The comparison to The Hitchhiker’s Guide to the Galaxy came from one of my first readers and his true quote was “this is just like The Hitchhiker’s Guide to the Galaxy except with foreskins.”  He was reading it because he had a friend in publishing and he wanted to make sure it was suitable. Of course, his friend in publishing never even gave it a look, but I got a great quote out of it.

It never occurred to me that my book could be compared to such a great series of books as Hitchhiker. It was so flattering I kept saying it to myself as I took walks grinning like an idiot.

You have worked in many entertainment media, including filmmaking and playwriting. What have you learned from writing for other media that you carry with you into your novel/prose writing?

I don’t want to be depressing but it is almost impossible to get a film produced, and I was a reader for a company that produced films, so I could give my work a great review. I was also a reader for a couple of theater companies around Boston, too many years ago. The plays were often terrific but were unsuitable for the theater.  For instance, I read a great play called Miss Evers’ Boys for a theater that could never have produced it.

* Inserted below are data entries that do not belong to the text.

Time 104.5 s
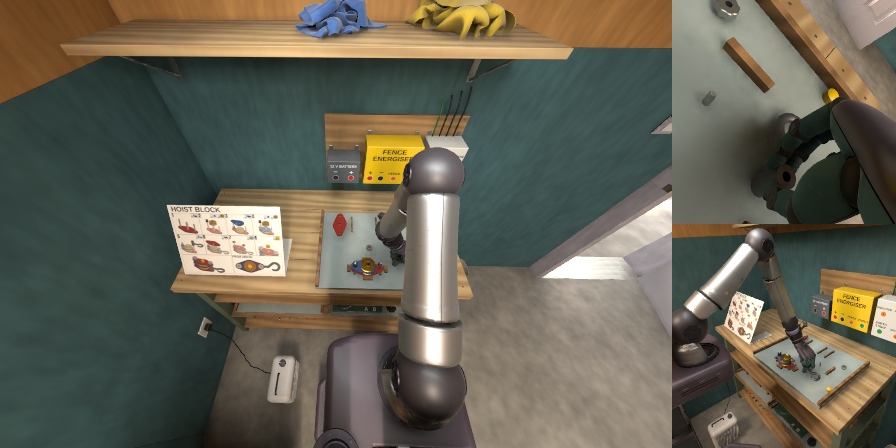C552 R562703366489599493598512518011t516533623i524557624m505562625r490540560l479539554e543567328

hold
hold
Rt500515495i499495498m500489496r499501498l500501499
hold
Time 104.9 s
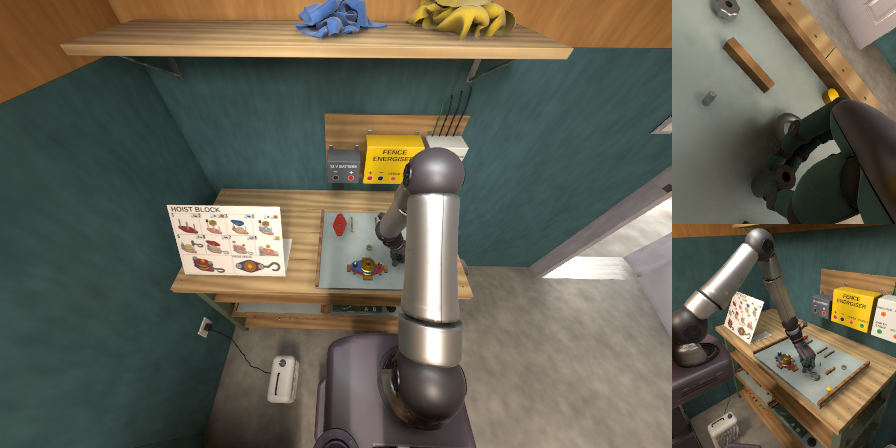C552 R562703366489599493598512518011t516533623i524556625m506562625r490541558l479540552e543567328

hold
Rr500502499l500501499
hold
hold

So, to get to your play or movie produced, you have to find the theater company that not only is excited about your project but has the ability to produce it. Then you just send it in and who knows who the reader is, it could be some bozo like me. I did however try and read the whole play or movie, as opposed to the first three pages as some readers do.

I just noticed that the first two paragraphs did not answer your question. If you write for more than one media especially plays or movies as well as novels, then you will find your novel being more theatrical.  People on a stage or in a movie don’t just stand there and spout. You have to write stage directions because you can’t leave the movement completely up to the director.  They might be the producer’s nephew or main squeeze.

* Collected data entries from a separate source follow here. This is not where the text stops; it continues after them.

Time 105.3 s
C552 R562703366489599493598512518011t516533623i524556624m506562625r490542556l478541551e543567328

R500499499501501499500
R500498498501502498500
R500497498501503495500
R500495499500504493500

Why did you choose this medium (a novel) to tell the story of Viila and the Doomsday Affair, as opposed to something like a play, a movie, or even a podcast?

Ironically I have a podcast I’m very excited about. I even got together a group of people to record a reading. But at the moment it’s somewhere in somebody’s computer in the Midwest while he pursues his singing career. Maybe we’ll even finish it someday but being ADD certainly doesn’t help anything.

I think the novel would make a good movie, however by writing a novel I could have more fun with descriptions and diversions. I don’t know how you could describe what happens to the rabbi’s beard, which is almost a separate character, in a play or movie without using way too many stage directions.

What’s next for you?

Well, all my writings have to have interesting characters who manage to make people laugh with their behavior, while usually being perfectly serious themselves. So, I’m working on a thing where a character like the old rabbi has to solve other problems. I’m still really in love with the characters in this novel and how easily I can make them talk to each other and have fun. But I am finally starting to hear other characters in my head and who knows, maybe I’ll defeat the ADHD again and put fingers to keypad.

I did decide that Aristotle, yeah the old Greek guy, had written an obscene comedy because it is very common for critics to try and produce a creative project. Because it isn’t extant, I wrote it for him, and because it’s Greek comedy, it is probably the dirtiest play ever written.